The math is compelling. From 1926 through last year, the S&P 500 rose an average 4.3 percent in the six months of May through October, versus 7.1 percent in November through April.

The problem, critics point out, is that stocks move widely above and below their averages from year to year.

One researcher, Larry Swedroe of Buckingham Asset Management, found that “sell in May” beat an ordinary strategy of buying and holding stocks if you started investing in 1960, 1970 and 2000, but not if you started in 1950, 1980 or 1990.

But this time, at least, it would have worked. Investors who bought stocks exactly according to the Dow last Nov. 1 and sold them on April 30 would have gained 13 percent. Investors who held on through May would have seen those gains cut in half.

For the calendar year, the limp May left the Dow up 1.4 percent, the S&P up 4.2 percent and the Nasdaq up 8.5 percent. Two months ago, all three indexes were up more than twice as much.

The month’s most spectacular market blunder was Facebook, which debuted on the Nasdaq exchange May 18 at $38 a share. By Thursday’s close it had fallen more than $8 from there.

The stock’s first day was complicated by technical problems at the Nasdaq, and questions later emerged about whether Morgan Stanley, which helped take the company public, had offered some clients better information about the stock.

JPMorgan Chase stock lost 23 percent of its value during the month after the bank disclosed a surprise trading loss of $2 billion or more — a black eye for CEO Jamie Dimon, who has built a reputation as a master of risk management.

Then there was Europe. Troubles in Greece dominated headlines for much of the month, but Spain has been the market’s albatross this week. It will have to spend almost $24 billion to bail out one of its biggest banks.

There is still no agreement over how to solve the crisis: Stronger countries like Germany want governments to cut spending, but voters in weaker countries like Greece have shown they are in no mood for more fiscal pain.

On Thursday, the European Union demanded that Spain provide more details about how it plans to finance the overhaul of its banking sector.
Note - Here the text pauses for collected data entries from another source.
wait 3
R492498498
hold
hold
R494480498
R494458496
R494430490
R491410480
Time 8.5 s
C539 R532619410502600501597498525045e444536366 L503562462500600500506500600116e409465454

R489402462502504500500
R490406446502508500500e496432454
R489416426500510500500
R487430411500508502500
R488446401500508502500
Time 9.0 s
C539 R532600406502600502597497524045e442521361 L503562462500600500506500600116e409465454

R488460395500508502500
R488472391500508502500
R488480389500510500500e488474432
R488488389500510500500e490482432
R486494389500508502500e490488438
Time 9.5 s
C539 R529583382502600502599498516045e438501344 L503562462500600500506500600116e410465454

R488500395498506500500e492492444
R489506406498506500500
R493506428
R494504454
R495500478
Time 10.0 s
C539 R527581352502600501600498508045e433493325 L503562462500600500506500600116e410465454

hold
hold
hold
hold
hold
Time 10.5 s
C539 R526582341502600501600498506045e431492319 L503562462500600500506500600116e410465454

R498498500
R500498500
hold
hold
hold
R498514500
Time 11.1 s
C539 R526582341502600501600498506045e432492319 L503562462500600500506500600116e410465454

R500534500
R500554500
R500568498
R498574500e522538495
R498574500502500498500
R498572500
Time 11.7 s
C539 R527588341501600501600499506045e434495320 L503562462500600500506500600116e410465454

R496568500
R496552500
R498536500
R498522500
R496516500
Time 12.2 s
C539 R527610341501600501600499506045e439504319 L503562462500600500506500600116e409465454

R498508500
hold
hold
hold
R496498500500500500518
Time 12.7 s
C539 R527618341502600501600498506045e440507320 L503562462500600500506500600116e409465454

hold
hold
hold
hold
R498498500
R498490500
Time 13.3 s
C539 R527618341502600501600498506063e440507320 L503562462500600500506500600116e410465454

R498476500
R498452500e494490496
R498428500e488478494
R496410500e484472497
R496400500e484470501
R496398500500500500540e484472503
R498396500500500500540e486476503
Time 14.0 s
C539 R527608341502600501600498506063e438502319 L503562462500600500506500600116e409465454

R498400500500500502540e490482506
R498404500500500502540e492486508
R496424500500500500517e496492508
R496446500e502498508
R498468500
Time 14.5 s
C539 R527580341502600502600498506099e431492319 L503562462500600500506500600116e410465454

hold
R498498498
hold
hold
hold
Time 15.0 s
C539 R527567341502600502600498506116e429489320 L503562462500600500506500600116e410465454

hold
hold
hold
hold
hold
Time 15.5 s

Spain’s key stock market index was flat, while Greece rose nearly 3 percent. Borrowing rates for Spain fell somewhat, suggesting investors were feeling a little better about that country’s finances.

“Greece is a failed chemistry experiment,” said Michael Strauss, chief investment strategist at the Commonfund investment firm in Connecticut. “But we are more worried about Spain because of its size and the scope.”

Strauss said he advised clients to take money out of stocks in early spring, when the S&P was above 1,400, or about 90 points higher than where it closed Thursday.